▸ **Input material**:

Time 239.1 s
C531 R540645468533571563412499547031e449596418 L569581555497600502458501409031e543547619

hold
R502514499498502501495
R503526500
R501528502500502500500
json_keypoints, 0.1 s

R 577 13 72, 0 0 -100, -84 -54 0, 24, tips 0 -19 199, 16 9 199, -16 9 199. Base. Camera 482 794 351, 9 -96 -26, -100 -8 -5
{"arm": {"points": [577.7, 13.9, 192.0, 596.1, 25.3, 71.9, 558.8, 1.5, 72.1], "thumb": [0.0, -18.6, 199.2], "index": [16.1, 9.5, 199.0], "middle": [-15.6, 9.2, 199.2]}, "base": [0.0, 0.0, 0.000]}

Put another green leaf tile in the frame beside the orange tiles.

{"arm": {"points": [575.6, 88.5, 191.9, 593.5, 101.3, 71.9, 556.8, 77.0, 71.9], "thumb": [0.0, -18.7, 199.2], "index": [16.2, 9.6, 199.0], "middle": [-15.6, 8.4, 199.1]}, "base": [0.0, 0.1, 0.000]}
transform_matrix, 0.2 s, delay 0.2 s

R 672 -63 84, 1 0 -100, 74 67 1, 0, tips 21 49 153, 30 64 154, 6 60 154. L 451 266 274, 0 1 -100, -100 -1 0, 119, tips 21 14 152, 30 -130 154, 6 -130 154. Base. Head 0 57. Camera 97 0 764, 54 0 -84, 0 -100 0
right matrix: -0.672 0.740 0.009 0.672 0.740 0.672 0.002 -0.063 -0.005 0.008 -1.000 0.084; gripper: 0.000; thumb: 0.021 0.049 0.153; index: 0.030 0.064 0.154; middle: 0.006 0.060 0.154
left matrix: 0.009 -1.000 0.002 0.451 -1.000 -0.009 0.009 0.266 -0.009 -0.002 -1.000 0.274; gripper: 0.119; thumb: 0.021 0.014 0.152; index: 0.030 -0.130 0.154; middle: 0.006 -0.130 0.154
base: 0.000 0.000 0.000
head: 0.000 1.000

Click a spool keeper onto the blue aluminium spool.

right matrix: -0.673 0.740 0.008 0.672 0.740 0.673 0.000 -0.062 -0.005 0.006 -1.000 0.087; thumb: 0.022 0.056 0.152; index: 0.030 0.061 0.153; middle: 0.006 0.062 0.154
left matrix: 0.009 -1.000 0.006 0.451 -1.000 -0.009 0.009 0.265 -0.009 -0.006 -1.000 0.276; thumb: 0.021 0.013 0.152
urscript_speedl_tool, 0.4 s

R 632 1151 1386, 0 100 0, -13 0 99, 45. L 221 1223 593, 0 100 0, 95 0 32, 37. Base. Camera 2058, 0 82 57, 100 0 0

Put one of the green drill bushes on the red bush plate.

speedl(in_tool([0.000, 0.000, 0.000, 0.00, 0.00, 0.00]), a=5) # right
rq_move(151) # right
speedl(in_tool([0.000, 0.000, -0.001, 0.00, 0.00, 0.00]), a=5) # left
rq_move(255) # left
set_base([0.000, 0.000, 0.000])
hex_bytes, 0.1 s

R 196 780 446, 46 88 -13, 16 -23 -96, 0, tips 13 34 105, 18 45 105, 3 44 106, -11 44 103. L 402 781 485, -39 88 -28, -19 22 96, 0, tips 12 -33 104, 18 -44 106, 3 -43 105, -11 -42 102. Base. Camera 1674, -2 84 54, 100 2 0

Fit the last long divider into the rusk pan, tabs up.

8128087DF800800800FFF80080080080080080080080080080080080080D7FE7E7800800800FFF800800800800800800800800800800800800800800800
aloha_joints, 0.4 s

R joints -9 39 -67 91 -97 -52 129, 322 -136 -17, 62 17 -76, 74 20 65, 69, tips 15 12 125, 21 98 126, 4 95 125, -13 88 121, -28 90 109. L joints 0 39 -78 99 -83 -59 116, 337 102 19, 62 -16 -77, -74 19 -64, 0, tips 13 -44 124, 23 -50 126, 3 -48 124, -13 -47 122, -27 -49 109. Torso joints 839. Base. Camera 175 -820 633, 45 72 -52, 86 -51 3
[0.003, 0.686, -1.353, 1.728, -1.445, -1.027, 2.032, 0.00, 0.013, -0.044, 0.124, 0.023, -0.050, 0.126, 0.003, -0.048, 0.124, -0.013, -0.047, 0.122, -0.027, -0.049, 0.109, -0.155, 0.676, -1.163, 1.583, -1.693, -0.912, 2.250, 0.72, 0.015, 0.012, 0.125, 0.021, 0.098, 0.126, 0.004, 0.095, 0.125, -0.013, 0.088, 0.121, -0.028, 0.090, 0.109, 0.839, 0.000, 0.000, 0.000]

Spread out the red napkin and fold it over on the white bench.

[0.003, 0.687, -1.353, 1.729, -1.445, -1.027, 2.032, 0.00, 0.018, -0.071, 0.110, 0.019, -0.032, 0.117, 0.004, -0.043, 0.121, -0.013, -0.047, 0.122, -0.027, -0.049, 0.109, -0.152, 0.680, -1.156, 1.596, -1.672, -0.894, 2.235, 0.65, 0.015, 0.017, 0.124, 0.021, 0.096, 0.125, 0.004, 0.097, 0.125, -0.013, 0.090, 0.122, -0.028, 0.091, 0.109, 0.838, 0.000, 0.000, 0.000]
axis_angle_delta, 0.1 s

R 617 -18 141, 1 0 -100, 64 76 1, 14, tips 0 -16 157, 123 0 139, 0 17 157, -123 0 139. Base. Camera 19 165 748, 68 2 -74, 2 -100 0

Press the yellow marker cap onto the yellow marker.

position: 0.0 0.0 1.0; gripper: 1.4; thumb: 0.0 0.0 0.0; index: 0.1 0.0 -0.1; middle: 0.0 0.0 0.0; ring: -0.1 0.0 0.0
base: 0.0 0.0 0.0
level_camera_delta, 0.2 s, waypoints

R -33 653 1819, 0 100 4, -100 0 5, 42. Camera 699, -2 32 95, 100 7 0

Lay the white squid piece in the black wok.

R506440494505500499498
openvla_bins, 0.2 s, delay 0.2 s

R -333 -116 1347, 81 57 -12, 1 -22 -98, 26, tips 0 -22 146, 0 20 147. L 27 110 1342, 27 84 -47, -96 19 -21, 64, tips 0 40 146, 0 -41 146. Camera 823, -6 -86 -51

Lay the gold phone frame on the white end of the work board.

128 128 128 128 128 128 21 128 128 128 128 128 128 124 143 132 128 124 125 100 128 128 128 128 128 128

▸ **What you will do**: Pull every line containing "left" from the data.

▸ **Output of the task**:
left matrix: 0.009 -1.000 0.002 0.451 -1.000 -0.009 0.009 0.266 -0.009 -0.002 -1.000 0.274; gripper: 0.119; thumb: 0.021 0.014 0.152; index: 0.030 -0.130 0.154; middle: 0.006 -0.130 0.154
left matrix: 0.009 -1.000 0.006 0.451 -1.000 -0.009 0.009 0.265 -0.009 -0.006 -1.000 0.276; thumb: 0.021 0.013 0.152
speedl(in_tool([0.000, 0.000, -0.001, 0.00, 0.00, 0.00]), a=5) # left
rq_move(255) # left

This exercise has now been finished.